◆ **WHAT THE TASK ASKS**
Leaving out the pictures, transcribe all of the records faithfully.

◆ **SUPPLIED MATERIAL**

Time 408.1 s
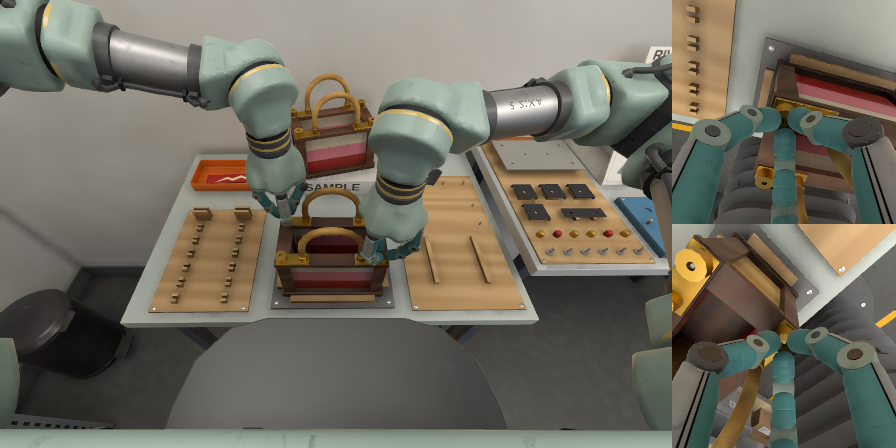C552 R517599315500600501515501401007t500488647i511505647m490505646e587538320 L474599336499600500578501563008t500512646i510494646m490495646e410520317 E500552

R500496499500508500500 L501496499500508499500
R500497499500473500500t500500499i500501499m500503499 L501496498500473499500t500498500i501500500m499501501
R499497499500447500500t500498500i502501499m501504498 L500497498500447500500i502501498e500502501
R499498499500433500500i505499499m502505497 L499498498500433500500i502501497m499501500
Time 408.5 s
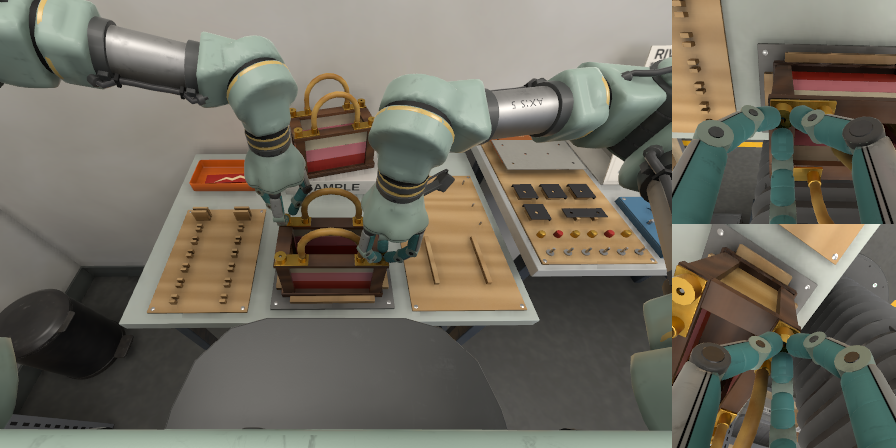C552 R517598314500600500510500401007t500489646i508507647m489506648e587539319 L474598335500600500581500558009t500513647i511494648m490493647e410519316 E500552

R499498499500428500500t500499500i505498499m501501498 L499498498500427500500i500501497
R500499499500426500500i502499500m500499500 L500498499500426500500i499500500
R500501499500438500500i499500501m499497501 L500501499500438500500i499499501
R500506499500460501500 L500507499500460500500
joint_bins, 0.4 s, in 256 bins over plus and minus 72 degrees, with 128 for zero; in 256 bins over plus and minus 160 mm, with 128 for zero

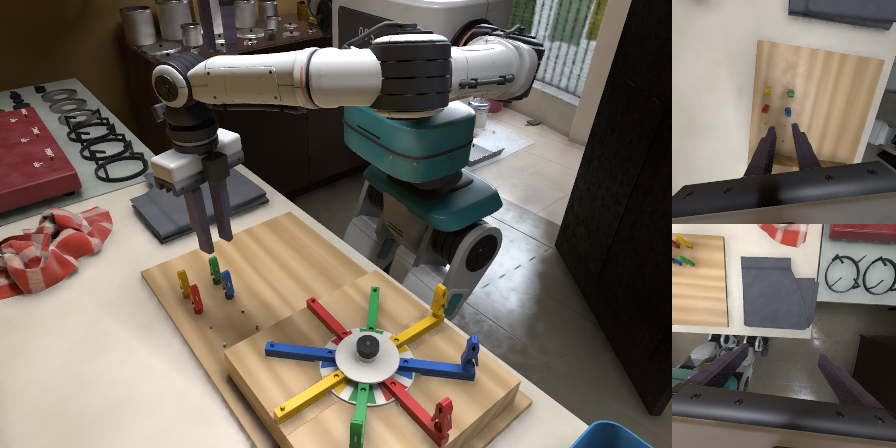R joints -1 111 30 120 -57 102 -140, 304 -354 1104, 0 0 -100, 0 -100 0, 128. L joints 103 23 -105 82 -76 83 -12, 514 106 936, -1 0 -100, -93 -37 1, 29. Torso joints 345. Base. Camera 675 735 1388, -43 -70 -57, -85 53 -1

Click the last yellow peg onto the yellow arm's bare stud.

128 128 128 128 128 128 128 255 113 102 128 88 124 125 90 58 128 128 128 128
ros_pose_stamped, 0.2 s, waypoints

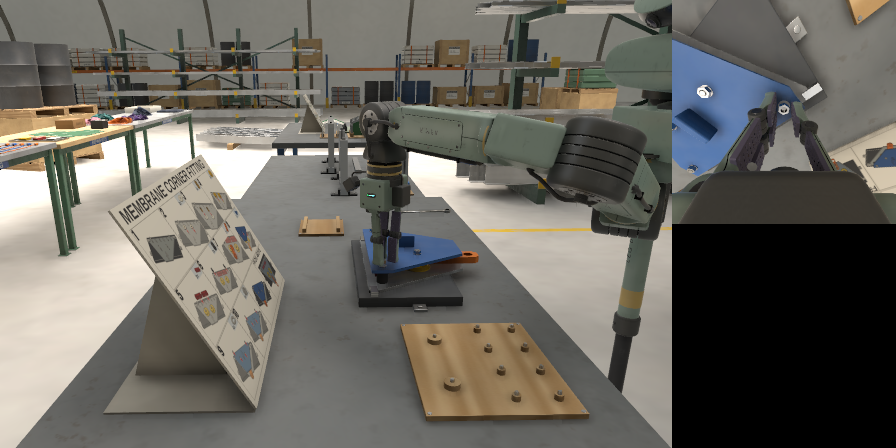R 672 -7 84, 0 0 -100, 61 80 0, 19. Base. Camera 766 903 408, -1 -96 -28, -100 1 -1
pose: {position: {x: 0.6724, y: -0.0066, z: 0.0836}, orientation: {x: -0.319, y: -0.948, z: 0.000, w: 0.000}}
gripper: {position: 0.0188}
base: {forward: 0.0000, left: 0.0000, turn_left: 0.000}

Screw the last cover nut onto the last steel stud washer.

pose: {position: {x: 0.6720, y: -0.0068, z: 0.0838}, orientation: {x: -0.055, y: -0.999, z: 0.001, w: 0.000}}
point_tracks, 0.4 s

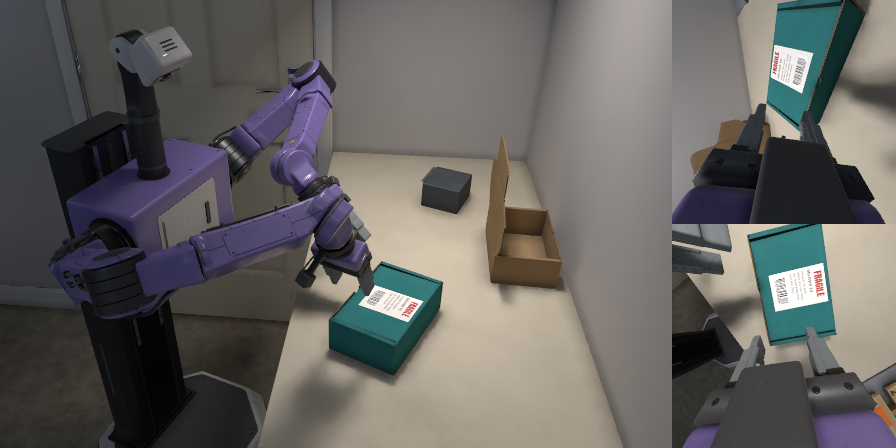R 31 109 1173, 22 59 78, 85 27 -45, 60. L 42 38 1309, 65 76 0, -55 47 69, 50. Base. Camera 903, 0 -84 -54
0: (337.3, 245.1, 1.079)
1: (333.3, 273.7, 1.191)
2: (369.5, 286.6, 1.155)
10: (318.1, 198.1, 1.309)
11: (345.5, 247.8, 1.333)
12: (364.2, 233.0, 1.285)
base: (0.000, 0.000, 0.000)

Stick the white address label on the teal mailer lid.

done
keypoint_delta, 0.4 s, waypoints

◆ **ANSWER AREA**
Time 408.1 s
C552 R517599315500600501515501401007t500488647i511505647m490505646e587538320 L474599336499600500578501563008t500512646i510494646m490495646e410520317 E500552

R500496499500508500500 L501496499500508499500
R500497499500473500500t500500499i500501499m500503499 L501496498500473499500t500498500i501500500m499501501
R499497499500447500500t500498500i502501499m501504498 L500497498500447500500i502501498e500502501
R499498499500433500500i505499499m502505497 L499498498500433500500i502501497m499501500
Time 408.5 s
C552 R517598314500600500510500401007t500489646i508507647m489506648e587539319 L474598335500600500581500558009t500513647i511494648m490493647e410519316 E500552

R499498499500428500500t500499500i505498499m501501498 L499498498500427500500i500501497
R500499499500426500500i502499500m500499500 L500498499500426500500i499500500
R500501499500438500500i499500501m499497501 L500501499500438500500i499499501
R500506499500460501500 L500507499500460500500
joint_bins, 0.4 s, in 256 bins over plus and minus 72 degrees, with 128 for zero; in 256 bins over plus and minus 160 mm, with 128 for zero

R joints -1 111 30 120 -57 102 -140, 304 -354 1104, 0 0 -100, 0 -100 0, 128. L joints 103 23 -105 82 -76 83 -12, 514 106 936, -1 0 -100, -93 -37 1, 29. Torso joints 345. Base. Camera 675 735 1388, -43 -70 -57, -85 53 -1

Click the last yellow peg onto the yellow arm's bare stud.

128 128 128 128 128 128 128 255 113 102 128 88 124 125 90 58 128 128 128 128
ros_pose_stamped, 0.2 s, waypoints

R 672 -7 84, 0 0 -100, 61 80 0, 19. Base. Camera 766 903 408, -1 -96 -28, -100 1 -1
pose: {position: {x: 0.6724, y: -0.0066, z: 0.0836}, orientation: {x: -0.319, y: -0.948, z: 0.000, w: 0.000}}
gripper: {position: 0.0188}
base: {forward: 0.0000, left: 0.0000, turn_left: 0.000}

Screw the last cover nut onto the last steel stud washer.

pose: {position: {x: 0.6720, y: -0.0068, z: 0.0838}, orientation: {x: -0.055, y: -0.999, z: 0.001, w: 0.000}}
point_tracks, 0.4 s

R 31 109 1173, 22 59 78, 85 27 -45, 60. L 42 38 1309, 65 76 0, -55 47 69, 50. Base. Camera 903, 0 -84 -54
0: (337.3, 245.1, 1.079)
1: (333.3, 273.7, 1.191)
2: (369.5, 286.6, 1.155)
10: (318.1, 198.1, 1.309)
11: (345.5, 247.8, 1.333)
12: (364.2, 233.0, 1.285)
base: (0.000, 0.000, 0.000)

Stick the white address label on the teal mailer lid.

done
keypoint_delta, 0.4 s, waypoints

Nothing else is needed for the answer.